Девушка дергалась в стороны, извивалась, но не могла вырваться. Она не кричала, а только со слезами вскрикивала:
— О, пан жолнеж! О, пан солдат!..
Голова Макса отяжелела от мгновенного прилива крови, и в это время ладонь Вильгельма легла на его руку:
— Сиди, Макс! Сиди…
— Но это же свинство!
— Отчасти — да, Макс. Но не ввязываться же из-за каждой польки в скандальные истории…
— Какой-то табун жеребцов, а не воинов! — процедил Макс сквозь зубы и отвернулся от окна.
— Всех благ, Макс! — Вилли поднял кружку с пивом.
Не успел донести до рта, как вместе с Максом разом обернулся к окну: с улицы — выстрелы, крики.
На тротуаре лежал навзничь тот самый верзила, мелко и часто совал ногами, словно вращал педали велосипеда. Второй солдат, сломившись вдвое и зажимая руками живот, вертелся на месте. Из распяленного рта его тянулся тонкий нескончаемый вой. К близкому перекрестку бежала девушка-полька, увлекаемая за руку маленьким мужчиной в рабочей спецовке. От подъезда гостиницы, встав на колено, по ним бухал из винтовки часовой, из окон номеров хлопали револьверные выстрелы. Пули с фырканьем рикошетили от стен и мостовой.
Вильгельм вскочил:
— За мной, Макс!
Выскочили на улицу и побежали за мужчиной и девушкой. На перекрестке те свернули за угол, но Вилли с Максом скоро добежали до него и снова увидели их, только теперь беглецы удирали врозь.
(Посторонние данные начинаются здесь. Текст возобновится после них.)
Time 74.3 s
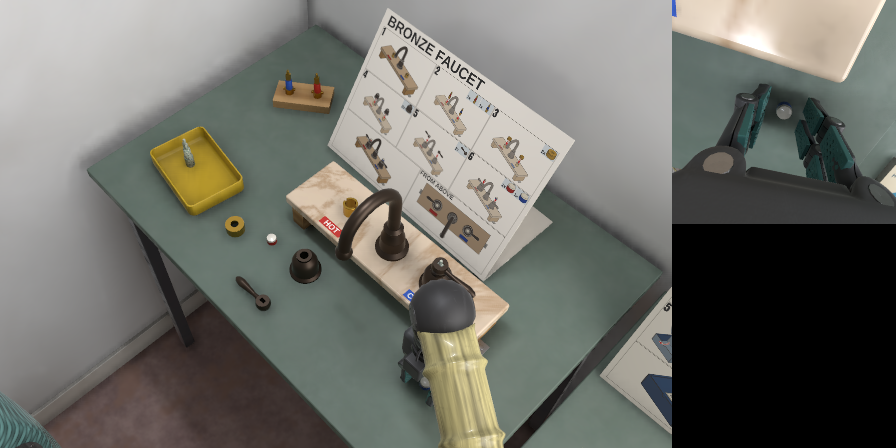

— Догоняй девку! — крикнул Вильгельм Максу, а сам кинулся за мужчиной.
Прохожих почти не было, и никто не мешал Максу быстро настигать девушку. Зачем он это делал — не задумывался.
Девушка поднырнула под низкий свод кирпичных ворот. Когда и Макс свернул в них, то беглянка виднелась довольно далеко в сумеречной узости двора, который оказался проходным — от улицы до улицы. Макс расстегнул крючки воротника и наподдал ходу, делая двухметровые скачки. Настиг ее у противоположных ворот.
— Стой! — приказал негромко, хватая за локоть.
Девушка остановилась и спиной притиснулась к стенке.
— Стой, — повторил Макс хрипло, с трудом переводя дыхание.
Для чего повторил, не знал, потому что она не только стояла, она почти падала. Она тряслась, не произнося ни слова, и часто дышала открытым маленьким ртом, в остановившихся глазах Макс увидел ужас обреченного человека.